America’s Fighter Jet Makers Are Thriving, Thanks to Trump and Putin

An F/A18 Super Hornet, assigned to the Romans of Strike Fighter Squadron (VFA) 106, lands on the flight deck of the aircraft carrier USS George Washington (CVN 73).
American-made fighter jets, once facing extinction, have seen a resurgence in sales, thanks largely to Donald Trump and Vladimir Putin. Add to that Middle Eastern nations arming for potential war with Iran and there may be more than $80 billion in new or potential sales for F-15s, F-16s, and F/A-18s worldwide.

Trump’s Pentagon budgets over the past two years have enabled the U.S. Navy to keep buying new F/A-18 Super Hornets.
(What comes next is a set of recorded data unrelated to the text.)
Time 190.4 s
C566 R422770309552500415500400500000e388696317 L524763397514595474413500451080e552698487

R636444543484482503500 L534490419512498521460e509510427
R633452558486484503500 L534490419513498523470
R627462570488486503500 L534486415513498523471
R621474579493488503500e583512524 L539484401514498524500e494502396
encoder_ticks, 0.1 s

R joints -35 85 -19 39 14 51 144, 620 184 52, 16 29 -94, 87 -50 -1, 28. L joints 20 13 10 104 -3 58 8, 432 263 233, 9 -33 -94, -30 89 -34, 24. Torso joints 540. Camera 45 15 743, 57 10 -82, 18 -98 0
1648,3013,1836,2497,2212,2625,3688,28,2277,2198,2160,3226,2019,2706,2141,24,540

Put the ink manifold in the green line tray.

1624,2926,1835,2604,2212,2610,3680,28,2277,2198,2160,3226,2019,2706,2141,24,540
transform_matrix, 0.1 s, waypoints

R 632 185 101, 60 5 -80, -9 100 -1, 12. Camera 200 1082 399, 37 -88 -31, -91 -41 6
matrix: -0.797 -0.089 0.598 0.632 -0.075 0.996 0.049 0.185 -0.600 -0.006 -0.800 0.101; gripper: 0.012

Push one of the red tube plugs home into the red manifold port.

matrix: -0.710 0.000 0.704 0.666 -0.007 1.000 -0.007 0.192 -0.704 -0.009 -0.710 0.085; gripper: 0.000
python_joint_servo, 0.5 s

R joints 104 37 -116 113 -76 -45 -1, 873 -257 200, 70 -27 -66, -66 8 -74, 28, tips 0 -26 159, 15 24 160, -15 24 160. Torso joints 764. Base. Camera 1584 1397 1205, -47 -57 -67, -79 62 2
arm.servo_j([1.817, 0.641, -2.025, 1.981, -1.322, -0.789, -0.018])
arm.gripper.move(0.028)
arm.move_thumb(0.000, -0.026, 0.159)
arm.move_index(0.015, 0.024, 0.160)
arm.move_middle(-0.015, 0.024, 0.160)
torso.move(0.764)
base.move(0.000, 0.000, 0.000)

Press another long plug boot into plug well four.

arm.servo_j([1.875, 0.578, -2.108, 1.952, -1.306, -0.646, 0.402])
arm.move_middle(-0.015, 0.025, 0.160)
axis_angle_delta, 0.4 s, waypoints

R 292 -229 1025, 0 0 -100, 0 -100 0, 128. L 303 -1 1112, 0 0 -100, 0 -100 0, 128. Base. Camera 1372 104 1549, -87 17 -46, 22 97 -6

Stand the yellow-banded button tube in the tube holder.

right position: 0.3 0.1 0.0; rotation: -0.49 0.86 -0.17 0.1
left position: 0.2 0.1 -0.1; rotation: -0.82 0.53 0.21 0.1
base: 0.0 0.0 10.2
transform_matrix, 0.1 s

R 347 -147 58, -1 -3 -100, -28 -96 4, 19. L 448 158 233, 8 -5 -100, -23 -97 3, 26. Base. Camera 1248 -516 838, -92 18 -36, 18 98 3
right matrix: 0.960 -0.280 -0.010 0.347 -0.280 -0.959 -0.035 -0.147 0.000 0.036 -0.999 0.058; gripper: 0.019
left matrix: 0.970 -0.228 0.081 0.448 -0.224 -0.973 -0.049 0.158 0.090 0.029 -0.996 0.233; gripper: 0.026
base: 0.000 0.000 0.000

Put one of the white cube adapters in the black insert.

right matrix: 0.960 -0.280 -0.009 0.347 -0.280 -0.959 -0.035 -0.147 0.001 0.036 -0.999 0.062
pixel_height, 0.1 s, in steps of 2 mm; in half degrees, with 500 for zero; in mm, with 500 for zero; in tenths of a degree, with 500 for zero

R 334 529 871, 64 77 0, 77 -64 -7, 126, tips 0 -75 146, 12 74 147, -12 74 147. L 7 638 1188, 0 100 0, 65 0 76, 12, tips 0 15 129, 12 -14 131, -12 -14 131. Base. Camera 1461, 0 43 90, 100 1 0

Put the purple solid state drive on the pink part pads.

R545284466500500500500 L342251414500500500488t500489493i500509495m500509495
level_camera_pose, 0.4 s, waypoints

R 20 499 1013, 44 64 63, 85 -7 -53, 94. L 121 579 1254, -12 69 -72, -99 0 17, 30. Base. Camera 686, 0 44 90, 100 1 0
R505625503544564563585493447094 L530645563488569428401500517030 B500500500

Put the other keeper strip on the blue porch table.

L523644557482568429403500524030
His fiscal 2020 budget plan calls for purchasing even more of those warplanes, plus a new variant of the F-15 for the Air Force, which has not purchased Eagles since 2001. Meanwhile, eastern European nations spooked by Russia’s 2014 annexation of Crimea are looking at the affordable F-16.

Three years ago, just one U.S. fighter jet was expected to still be in production next year: Lockheed Martin’s F-35 Joint Strike Fighter, a warplane being built for the U.S. military and a growing number of its allies.

“[W]e basically thought the [F-16] line was finished,” Lockheed CFO Ken Possenriede said March 7 at a JP Morgan investors conference in New York.